Keep Format and Individual fields when annotating VCF with VEP
2
0
Entering edit mode
4.9 years ago

I'm currently updating my Variant Calling Pipeline by switching the VCF annotating software from Annovar to VEP for a variety of regions, not least how easy it is to annotate with HGVS notation and keep datasets up to date in VEP.

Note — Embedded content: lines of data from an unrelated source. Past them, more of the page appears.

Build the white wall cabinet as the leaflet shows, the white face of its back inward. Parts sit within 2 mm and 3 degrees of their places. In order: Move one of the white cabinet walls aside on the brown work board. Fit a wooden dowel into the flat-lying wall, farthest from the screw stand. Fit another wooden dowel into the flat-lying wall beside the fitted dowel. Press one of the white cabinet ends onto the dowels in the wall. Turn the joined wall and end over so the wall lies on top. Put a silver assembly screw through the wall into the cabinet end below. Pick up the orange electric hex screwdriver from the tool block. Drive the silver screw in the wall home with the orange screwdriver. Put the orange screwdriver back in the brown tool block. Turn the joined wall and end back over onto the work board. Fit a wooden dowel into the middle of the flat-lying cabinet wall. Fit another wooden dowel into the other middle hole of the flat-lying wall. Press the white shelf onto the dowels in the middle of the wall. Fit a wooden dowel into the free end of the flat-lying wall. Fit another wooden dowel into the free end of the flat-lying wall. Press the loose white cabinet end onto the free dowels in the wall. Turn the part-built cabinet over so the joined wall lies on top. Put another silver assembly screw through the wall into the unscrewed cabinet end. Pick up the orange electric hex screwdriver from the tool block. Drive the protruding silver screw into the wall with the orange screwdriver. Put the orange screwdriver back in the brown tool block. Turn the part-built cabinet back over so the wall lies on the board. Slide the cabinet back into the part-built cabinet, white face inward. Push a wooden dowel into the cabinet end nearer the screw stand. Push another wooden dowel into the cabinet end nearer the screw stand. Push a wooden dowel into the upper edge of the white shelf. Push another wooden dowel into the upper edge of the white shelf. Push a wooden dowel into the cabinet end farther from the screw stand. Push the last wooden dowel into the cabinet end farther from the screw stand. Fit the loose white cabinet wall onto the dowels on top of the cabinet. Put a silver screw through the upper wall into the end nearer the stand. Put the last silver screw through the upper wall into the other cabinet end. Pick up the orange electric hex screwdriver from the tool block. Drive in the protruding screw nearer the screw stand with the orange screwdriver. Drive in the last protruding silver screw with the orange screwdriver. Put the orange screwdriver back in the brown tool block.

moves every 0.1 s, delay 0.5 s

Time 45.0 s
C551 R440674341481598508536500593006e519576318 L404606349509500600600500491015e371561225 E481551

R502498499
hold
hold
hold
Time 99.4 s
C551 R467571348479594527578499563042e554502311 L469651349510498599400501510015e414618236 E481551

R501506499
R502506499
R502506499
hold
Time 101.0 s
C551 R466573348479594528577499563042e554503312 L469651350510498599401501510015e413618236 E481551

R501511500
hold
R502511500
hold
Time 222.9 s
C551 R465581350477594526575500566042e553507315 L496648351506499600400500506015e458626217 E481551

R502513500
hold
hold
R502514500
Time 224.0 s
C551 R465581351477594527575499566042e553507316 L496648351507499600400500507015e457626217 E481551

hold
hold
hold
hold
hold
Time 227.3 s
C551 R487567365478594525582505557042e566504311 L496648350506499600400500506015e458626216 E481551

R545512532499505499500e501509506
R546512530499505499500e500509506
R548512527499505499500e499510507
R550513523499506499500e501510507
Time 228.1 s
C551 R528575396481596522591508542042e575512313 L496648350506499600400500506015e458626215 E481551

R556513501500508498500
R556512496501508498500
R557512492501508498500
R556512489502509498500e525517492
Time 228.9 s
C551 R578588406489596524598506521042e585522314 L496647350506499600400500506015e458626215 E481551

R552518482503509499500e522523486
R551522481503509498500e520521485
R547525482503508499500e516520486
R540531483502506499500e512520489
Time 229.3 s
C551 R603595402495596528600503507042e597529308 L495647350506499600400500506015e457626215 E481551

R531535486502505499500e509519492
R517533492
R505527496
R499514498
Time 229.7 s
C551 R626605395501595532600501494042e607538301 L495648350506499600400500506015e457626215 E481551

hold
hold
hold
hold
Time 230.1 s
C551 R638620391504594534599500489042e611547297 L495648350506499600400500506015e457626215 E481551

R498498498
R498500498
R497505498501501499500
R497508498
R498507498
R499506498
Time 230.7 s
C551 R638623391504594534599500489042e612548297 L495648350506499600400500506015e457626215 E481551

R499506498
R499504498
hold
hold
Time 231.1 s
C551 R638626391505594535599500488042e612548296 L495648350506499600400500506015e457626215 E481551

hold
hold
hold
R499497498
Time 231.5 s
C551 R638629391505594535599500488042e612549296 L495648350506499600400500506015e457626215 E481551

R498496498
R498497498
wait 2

For the most part everything is running smoothly, with the exception that some of the data in the VCFs is lost during annotation (and conversion to tsv). The VCFs are created with GATK's UnifiedGenotyper and include a 'Format' column where each value is 'GT:AD:DP:GQ:PL' and a column named after the Individual, which contains semicolon-separated data that corresponds to the Format column (i.e. Genotype;Allele Depth;Depth;Genotype Quality;Phred-likelihood). When I annotate with VEP none of this data is carried over to the output file as it would be in Annovar, leaving me with an annotated file that has no information on read depth, genotype or any of the other data in the two lost columns.

I've included the command I'm currently using for annotation:

./vep -i RM0108.vcf --cache --force_overwrite --tab --merged --variant_class --sift b --polyphen b --hgvs --symbol --canonical --check_existing --af_1kg --af_gnomad --humdiv --pick -o RM0108.tsv


I can't find information on this in the VEP documentation or elsewhere online. I could write something to take the relevant information from the VCF and add it to the tsv after VEP has finished running, but it seems like there may be an easier solution that I'm missing, so any help would be appreciated.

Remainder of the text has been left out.